Published online by Cambridge University Press: 03 November 2009
In this chapter, I consider two historically prominent skeptical arguments: one from Section XII of Hume's Enquiry concerning Human Understanding and the other from Meditation I of Descartes' Meditations on First Philosophy. My purpose is to reconstruct the arguments so as to put them in their most powerful form. But we should remember that by “powerful” I do not mean psychologically convincing. I do not think that either skeptical argument, even in its most powerful form, has the power to convince or persuade. Rather, the arguments can be reconstructed so that they are powerful in another sense: it is not at all easy to see where they go wrong, and rejecting them requires us to give up something that otherwise would seem plausible or perhaps even obvious. Such arguments are powerful heuristic devices in that they drive us to give up plausible but mistaken assumptions about knowledge and evidence, and inspire us to put something substantive in their place.

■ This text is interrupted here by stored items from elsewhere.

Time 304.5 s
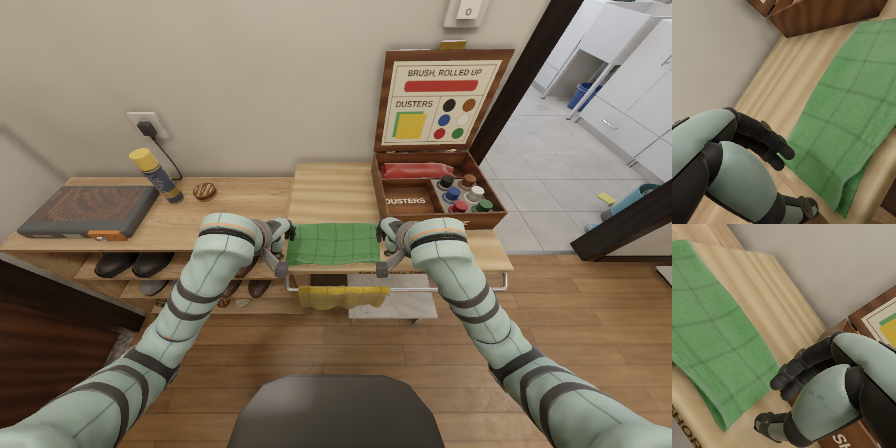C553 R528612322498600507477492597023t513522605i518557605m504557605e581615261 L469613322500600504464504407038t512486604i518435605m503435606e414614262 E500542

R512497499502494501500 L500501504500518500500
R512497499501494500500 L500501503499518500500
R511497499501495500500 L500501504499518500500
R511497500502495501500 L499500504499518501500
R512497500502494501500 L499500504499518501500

In the next chapter we will consider how several dismissive responses to skepticism fare against the reconstructed arguments. Remember that dismissive responses are ones that either (a) do not engage skeptical arguments at all or (b) engage them only superficially. Such responses are dismissive because they reject the skeptical conclusion without paying serious attention to the reasoning that leads up to it. Accordingly, dismissive responses miss the lessons that skeptical arguments can teach.